Enfin, la machine à vapeur. Celle qui existait au début du xviiie siècle était des plus rudimentaire : il fallait qu’un surveillant introduise de temps à autre un jet d’eau froide dans le réservoir contenant la vapeur, afin de produire sa condensation. Un jour, un jeune enfant chargé de cette besogne, Humphrey Potter, eut l’idée de relier à un balancier les robinets commandant l’arrivée de la vapeur et de l’eau froide, rendant ainsi le processus automatique ; et il fit cela, nous disent les récits de l’époque, [p. 7] afin de pouvoir aller jouer. James Watt, plus tard, ne fit que perfectionner la trouvaille du petit garçon qui avait été ainsi, sans le savoir, l’inventeur de l’automation créatrice de loisir.

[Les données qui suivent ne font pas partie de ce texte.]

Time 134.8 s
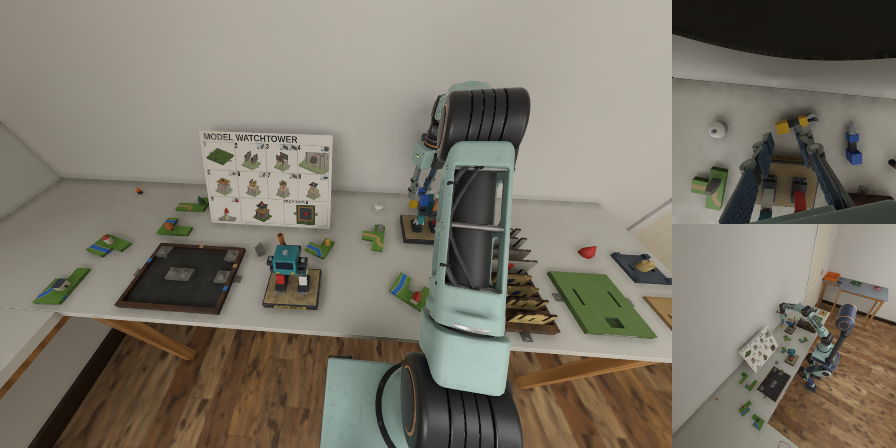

Dans aucun de ces exemples d’inventions techniques, le motif n’est utilitaire, économique ou financier. Ce sont des besoins d’un tout autre ordre, psychologiques et moraux, qui ont guidé l’intuition des inventeurs.

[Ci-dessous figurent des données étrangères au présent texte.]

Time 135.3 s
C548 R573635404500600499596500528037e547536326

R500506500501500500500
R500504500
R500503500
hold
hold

L’explication de la technique par des besoins utilitaires ou économiques repose en somme sur un anachronisme, et sur une confusion des effets et des causes. Au début, il y a le rêve, le jeu ; plus tard viennent l’industrie et les gros dividendes : mais ceci n’explique pas cela. Au début, il y a ces jouets pour grandes personnes qui font sourire l’économiste, l’homme d’affaires et l’homme politique. (Adolphe Thiers, historien et ministre français, déclare en 1833 que la locomotive est « une simple amusette scientifique ».) Plus tard, l’industrie et la banque, avec l’aide de savants économistes, échafaudent sur de telles amusettes le système compliqué de leurs « lois économiques », et prétendent que ces lois expriment les besoins matériels de l’homme des masses. La vérité est simplement inverse : l’homme moyen n’éprouve le besoin de prendre le train, l’avion, ou son auto, que parce que quelques fous et rêveurs de génie inventèrent un beau jour ces mécaniques, qui devaient permettre l’industrie moderne. Si le besoin matériel expliquait les créations de la technique, et si les produits de l’industrie répondaient aux besoins matériels, pourquoi ferait-on de la publicité ?
Il n’en reste pas moins qu’aujourd’hui, l’explication utilitaire ou économique, entièrement fausse pour les périodes qui nous précèdent, peut nous sembler en train de devenir vraie. La plupart des brevets d’invention suivis d’exploitation sont pris par les bureaux d’études des grandes firmes industrielles ou des offices de recherches militaires. Mais ce sont, après tout, de petites inventions répondant à de petites nécessités d’abaissement d’un prix de revient ou d’augmentation d’un confort défini en termes physiques. Les très grandes inventions de notre siècle vérifient, en revanche, une fois de plus, la thèse du rêve créateur : l’exemple des fusées vers la Lune et Vénus me suffira. Les plus grandes sommes — des milliards de dollars — que dépensent nos plus grands États, sont affectées à la recherche des moyens d’explorer le cosmos. Personne ne peut savoir à quoi cela servira. Ce qui explique ces dilapidations délirantes et même scandaleuses, aux yeux de l’utilitarisme, ce ne sont pas les lois de l’économie et encore moins les besoins matériels — quand les 2/3 de l’humanité souffrent la faim — mais c’est un rêve, un rêve universel et proprement irrésistible. Et si un jour nous découvrons sur Mars des substances nouvelles qui procurent à nos industries ou à nos États de nouveaux moyens d’enrichissement ou de puissance, nos descendants diront : c’est à cause de cela, c’est pour cela que les premiers astronautes quittèrent la Terre. Mais vous êtes tous témoins qu’il n’en est rien.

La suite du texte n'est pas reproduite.